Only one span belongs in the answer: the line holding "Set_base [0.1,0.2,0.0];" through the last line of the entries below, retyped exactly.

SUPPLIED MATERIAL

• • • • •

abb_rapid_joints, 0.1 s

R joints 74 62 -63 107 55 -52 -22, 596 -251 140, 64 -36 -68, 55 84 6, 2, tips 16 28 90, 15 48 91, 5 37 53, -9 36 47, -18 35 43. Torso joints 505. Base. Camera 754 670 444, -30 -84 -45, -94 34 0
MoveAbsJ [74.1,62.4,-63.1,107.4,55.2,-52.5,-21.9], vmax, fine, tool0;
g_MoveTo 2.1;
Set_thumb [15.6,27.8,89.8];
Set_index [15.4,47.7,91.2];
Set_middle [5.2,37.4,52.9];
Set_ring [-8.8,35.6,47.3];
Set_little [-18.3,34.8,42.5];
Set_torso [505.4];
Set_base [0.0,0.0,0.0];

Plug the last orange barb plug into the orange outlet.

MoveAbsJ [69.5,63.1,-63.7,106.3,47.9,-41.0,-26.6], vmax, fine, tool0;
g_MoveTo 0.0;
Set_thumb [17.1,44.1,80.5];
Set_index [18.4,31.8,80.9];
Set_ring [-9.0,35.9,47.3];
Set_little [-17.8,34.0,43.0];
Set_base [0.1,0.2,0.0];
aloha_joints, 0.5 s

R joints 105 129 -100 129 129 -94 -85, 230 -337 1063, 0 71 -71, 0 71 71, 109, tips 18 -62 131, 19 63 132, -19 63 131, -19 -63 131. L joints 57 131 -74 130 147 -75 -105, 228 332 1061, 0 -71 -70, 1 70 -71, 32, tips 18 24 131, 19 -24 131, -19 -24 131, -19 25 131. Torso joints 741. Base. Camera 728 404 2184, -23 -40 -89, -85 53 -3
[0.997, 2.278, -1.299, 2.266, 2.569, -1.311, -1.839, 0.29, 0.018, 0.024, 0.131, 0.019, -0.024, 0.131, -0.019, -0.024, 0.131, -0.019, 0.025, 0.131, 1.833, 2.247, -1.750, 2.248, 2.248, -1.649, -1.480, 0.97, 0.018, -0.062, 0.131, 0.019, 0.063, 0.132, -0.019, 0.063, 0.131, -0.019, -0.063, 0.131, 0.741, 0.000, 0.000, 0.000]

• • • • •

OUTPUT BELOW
Set_base [0.1,0.2,0.0];
aloha_joints, 0.5 s

R joints 105 129 -100 129 129 -94 -85, 230 -337 1063, 0 71 -71, 0 71 71, 109, tips 18 -62 131, 19 63 132, -19 63 131, -19 -63 131. L joints 57 131 -74 130 147 -75 -105, 228 332 1061, 0 -71 -70, 1 70 -71, 32, tips 18 24 131, 19 -24 131, -19 -24 131, -19 25 131. Torso joints 741. Base. Camera 728 404 2184, -23 -40 -89, -85 53 -3
[0.997, 2.278, -1.299, 2.266, 2.569, -1.311, -1.839, 0.29, 0.018, 0.024, 0.131, 0.019, -0.024, 0.131, -0.019, -0.024, 0.131, -0.019, 0.025, 0.131, 1.833, 2.247, -1.750, 2.248, 2.248, -1.649, -1.480, 0.97, 0.018, -0.062, 0.131, 0.019, 0.063, 0.132, -0.019, 0.063, 0.131, -0.019, -0.063, 0.131, 0.741, 0.000, 0.000, 0.000]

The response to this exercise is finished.